Когда все заканчивается, мы лежим на твердом каменном полу на груде разбросанной одежды, наши ноги переплетаются.
– Это было прекрасно! – заявляю я, пожалуй, слишком громко. Мой голос эхом проносится по всему музею, спугнув какого-то голубя вдалеке. Мы оба тихо смеемся.
Он собирает меня в охапку, притягивая ближе.
– Я так рад, что мы разделили свой первый раз друг с другом, – говорит он, предполагая, что я тоже девственница.
– Прости, – говорит он минуту спустя, посчитав мое молчание признаком сожаления. – Я воспользовался ситуацией, я не должен был.
– Это не так, – уверяю я. – Я ведь тоже этого хотела.
– Вот бы нас с тобой ждало светлое будущее вместе… – сокрушается он.
– Или хотя бы кровать, – шучу я.
Но его выражение лица остается серьезным.

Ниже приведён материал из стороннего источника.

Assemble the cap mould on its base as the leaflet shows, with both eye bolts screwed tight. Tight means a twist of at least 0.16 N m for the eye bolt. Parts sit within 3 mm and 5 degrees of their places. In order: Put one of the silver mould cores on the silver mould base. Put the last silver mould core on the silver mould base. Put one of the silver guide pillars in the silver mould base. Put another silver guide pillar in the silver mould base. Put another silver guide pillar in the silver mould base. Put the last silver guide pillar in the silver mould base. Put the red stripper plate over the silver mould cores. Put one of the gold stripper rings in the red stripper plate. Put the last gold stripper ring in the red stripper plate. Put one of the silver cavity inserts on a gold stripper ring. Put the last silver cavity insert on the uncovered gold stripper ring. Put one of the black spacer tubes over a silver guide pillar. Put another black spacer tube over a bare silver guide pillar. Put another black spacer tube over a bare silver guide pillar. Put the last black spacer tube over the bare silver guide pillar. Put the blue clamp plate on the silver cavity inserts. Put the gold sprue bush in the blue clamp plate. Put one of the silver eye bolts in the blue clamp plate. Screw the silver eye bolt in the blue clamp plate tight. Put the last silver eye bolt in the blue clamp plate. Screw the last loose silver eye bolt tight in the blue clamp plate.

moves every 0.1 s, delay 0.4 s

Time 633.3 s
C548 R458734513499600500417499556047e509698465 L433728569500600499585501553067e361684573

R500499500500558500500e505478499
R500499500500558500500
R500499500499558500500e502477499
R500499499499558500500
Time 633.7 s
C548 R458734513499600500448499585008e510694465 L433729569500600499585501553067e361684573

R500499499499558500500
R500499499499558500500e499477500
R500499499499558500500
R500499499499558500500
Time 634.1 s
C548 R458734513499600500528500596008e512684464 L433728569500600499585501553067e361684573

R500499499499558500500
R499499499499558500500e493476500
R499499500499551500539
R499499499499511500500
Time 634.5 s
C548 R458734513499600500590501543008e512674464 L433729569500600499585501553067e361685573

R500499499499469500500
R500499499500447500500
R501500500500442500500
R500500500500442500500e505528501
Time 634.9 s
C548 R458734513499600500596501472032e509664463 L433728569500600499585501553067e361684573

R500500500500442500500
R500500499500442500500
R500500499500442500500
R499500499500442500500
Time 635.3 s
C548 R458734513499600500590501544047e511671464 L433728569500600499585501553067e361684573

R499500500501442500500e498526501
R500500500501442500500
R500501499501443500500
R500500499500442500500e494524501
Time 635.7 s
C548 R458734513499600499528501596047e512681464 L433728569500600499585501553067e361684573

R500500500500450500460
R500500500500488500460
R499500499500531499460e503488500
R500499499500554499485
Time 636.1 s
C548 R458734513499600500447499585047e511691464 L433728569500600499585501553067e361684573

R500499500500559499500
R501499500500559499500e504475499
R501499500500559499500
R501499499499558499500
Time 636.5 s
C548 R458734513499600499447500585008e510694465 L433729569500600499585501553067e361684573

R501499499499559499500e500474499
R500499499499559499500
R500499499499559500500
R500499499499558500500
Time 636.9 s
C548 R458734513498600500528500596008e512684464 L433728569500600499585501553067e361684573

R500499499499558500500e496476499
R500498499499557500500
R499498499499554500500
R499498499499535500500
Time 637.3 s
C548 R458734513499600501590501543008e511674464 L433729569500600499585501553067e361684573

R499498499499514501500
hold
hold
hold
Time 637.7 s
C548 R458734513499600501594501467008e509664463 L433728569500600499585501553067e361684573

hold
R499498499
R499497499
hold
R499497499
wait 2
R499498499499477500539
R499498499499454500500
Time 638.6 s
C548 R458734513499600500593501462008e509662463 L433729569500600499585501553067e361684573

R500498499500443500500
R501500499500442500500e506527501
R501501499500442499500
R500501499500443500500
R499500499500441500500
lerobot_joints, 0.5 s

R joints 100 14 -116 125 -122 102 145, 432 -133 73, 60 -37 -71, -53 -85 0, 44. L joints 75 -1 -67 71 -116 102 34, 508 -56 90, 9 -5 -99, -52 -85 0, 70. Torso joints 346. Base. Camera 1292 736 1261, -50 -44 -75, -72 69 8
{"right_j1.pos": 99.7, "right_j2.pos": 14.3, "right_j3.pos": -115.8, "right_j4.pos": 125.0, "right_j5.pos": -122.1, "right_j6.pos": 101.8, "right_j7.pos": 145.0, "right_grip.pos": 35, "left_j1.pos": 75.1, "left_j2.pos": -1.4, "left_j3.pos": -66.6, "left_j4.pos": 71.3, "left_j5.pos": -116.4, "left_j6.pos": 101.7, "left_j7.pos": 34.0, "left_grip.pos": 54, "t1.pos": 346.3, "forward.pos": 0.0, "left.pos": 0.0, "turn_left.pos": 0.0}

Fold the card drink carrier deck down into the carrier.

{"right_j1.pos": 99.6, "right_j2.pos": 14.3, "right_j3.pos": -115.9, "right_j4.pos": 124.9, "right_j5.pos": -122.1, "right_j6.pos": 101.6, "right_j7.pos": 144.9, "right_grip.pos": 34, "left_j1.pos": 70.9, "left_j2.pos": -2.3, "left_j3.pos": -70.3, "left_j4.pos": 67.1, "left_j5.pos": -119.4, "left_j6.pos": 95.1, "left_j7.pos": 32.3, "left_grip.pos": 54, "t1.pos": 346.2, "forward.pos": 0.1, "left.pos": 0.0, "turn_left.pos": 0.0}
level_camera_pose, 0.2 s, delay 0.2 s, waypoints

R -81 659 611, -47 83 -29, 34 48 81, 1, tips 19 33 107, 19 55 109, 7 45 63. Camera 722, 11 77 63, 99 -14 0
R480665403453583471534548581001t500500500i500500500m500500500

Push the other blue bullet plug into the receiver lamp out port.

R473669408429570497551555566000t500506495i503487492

– Все должно было быть иначе. Эта чертова война, – ругается он. Если бы не эта чертова война, мы бы никогда и не встретились. – Прости, – говорит он снова.
Я крепко обнимаю его.
– Не извиняйся. Я не огорчена.
Просыпается Тео, и его плач нарушает тишину. Я отрываюсь от Люка, чтобы застегнуть блузку. Люк встает и подает мне руку. Расправляя юбку, я иду к Тео. Люк поднимает Тео с пола, на этот раз более уверенно. С теплом смотрит на ребенка. Мы снова опускаемся на землю и обнимаемся втроем в темноте, как будто стали одной семьей, вслушиваясь в звуки ночного музея, мышиный шорох и ветер, дующий снаружи.